Major `lia` and `Qed` performance regression in 8.10.1 #11063

robbertkrebbers · 2019-11-07T13:56:44Z

Description of the problem

As our CI indicates, there are some major performance regressions (of 305%) in std++ when switching from Coq 8.9.x to 8.10.1. See here.

I managed to extract at least one concrete minimal test case for the regression.

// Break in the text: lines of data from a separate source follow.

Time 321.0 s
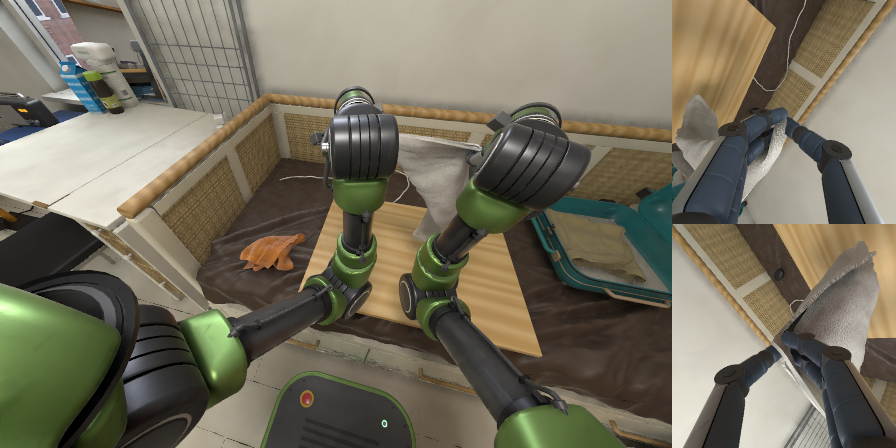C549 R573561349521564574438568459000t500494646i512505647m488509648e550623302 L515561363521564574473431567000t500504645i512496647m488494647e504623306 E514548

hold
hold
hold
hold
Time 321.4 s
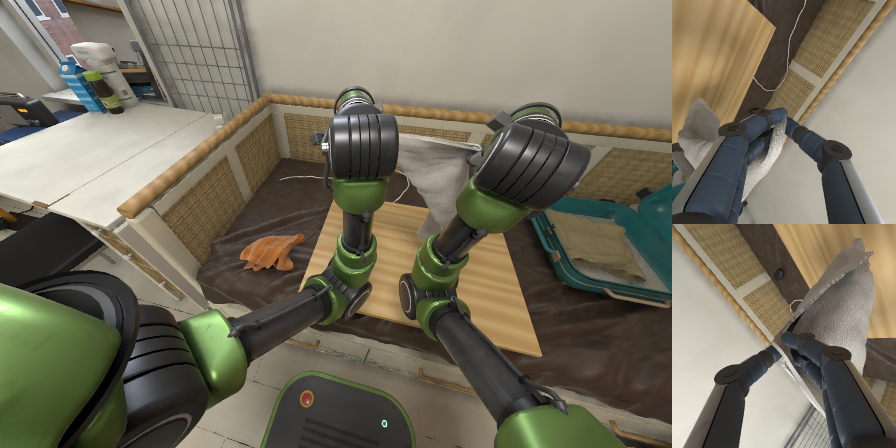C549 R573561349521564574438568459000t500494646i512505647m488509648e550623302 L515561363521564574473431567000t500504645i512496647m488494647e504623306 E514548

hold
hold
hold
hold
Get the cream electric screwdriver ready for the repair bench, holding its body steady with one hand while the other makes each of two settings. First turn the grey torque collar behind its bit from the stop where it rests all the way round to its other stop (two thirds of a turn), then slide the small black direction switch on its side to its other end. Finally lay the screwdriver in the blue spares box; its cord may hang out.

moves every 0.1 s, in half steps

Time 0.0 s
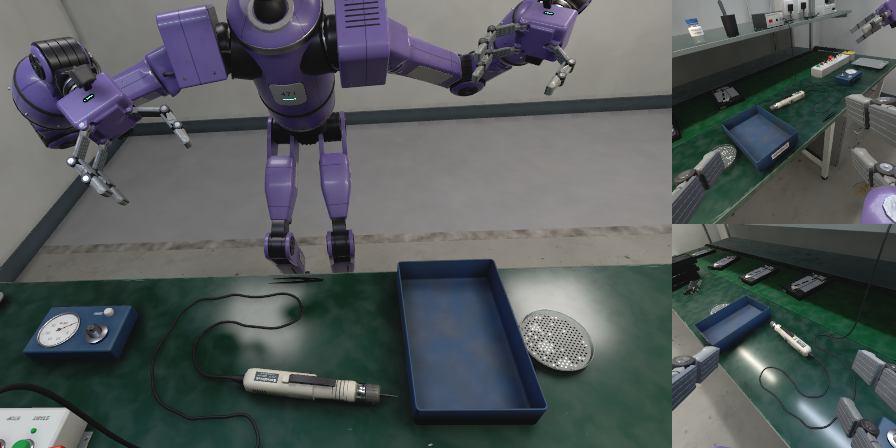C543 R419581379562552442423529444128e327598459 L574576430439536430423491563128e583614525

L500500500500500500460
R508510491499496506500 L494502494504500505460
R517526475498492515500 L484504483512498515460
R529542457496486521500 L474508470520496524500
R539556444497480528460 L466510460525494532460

The Time Qed in the below takes close to 0 time with Coq 8.9.x and more than 1 sec with Coq 8.10.1.

Require Import Psatz ZArith Program.

Arguments compose _ _ _ _ _ _ / : assert.

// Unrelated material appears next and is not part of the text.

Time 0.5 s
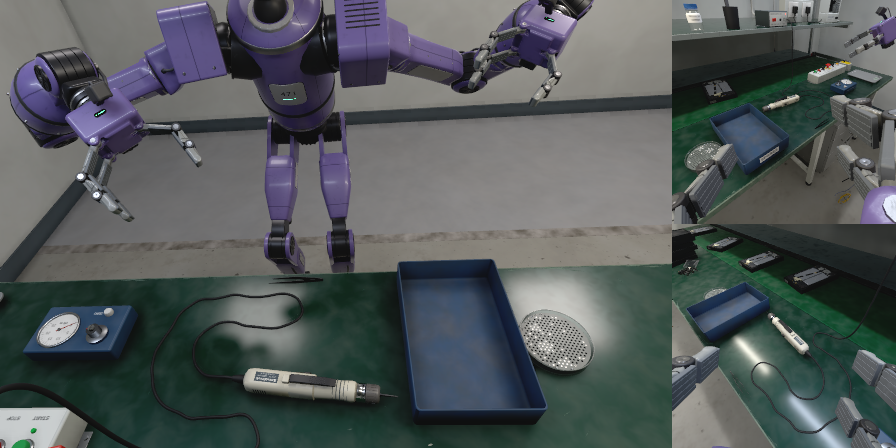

Definition max_infinite {A} (f : A -> A -> A) (a : A) (lt : A -> A -> Prop)
  (Hf : forall x x' y, f x (f x' y) = f x' (f x y)) : True := I.

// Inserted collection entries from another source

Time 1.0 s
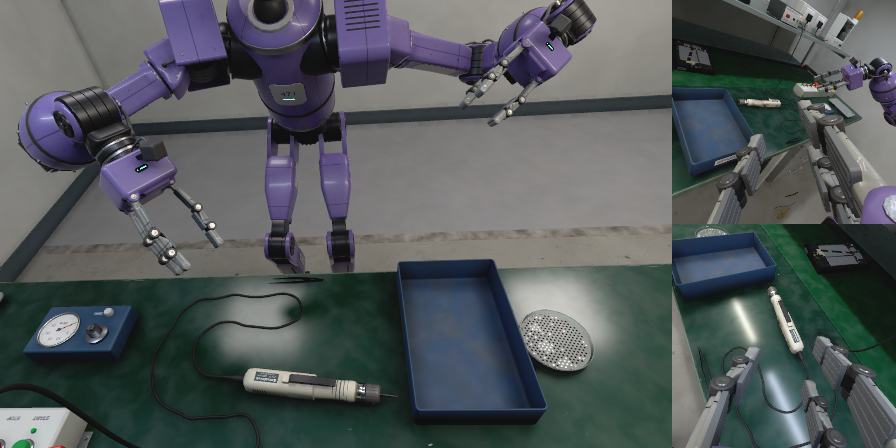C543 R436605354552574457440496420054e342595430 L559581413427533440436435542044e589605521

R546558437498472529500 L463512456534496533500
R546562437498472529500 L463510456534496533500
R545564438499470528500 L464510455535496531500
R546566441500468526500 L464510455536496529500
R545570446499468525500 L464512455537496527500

Program Definition Z_infinite: True :=
  max_infinite (Z.max ∘ Z.succ) 0%Z Z.lt _.
Next Obligation. intros; simpl; lia. Time Qed.

The actual (non-minimized) code can be found here: https://gitlab.mpi-sws.org/iris/stdpp/blob/master/theories/infinite.v#L116

Coq Version

$ coqtop -v
The Coq Proof Assistant, version 8.10.1 (October 2019)
compiled on Oct 25 2019 10:21:28 with OCaml 4.05.0

The text was updated successfully, but these errors were encountered:

robbertkrebbers · 2019-11-07T14:01:18Z

This is strange. If I copy/paste the goal in the Next Obligation into a separate Lemma then it appears to be all fine:

Lemma foo x x' y :
  Z.max (Z.succ x) (Z.max (Z.succ x') y) = Z.max (Z.succ x') (Z.max (Z.succ x) y).
Proof. lia. Time Qed. (* takes close to 0 time *)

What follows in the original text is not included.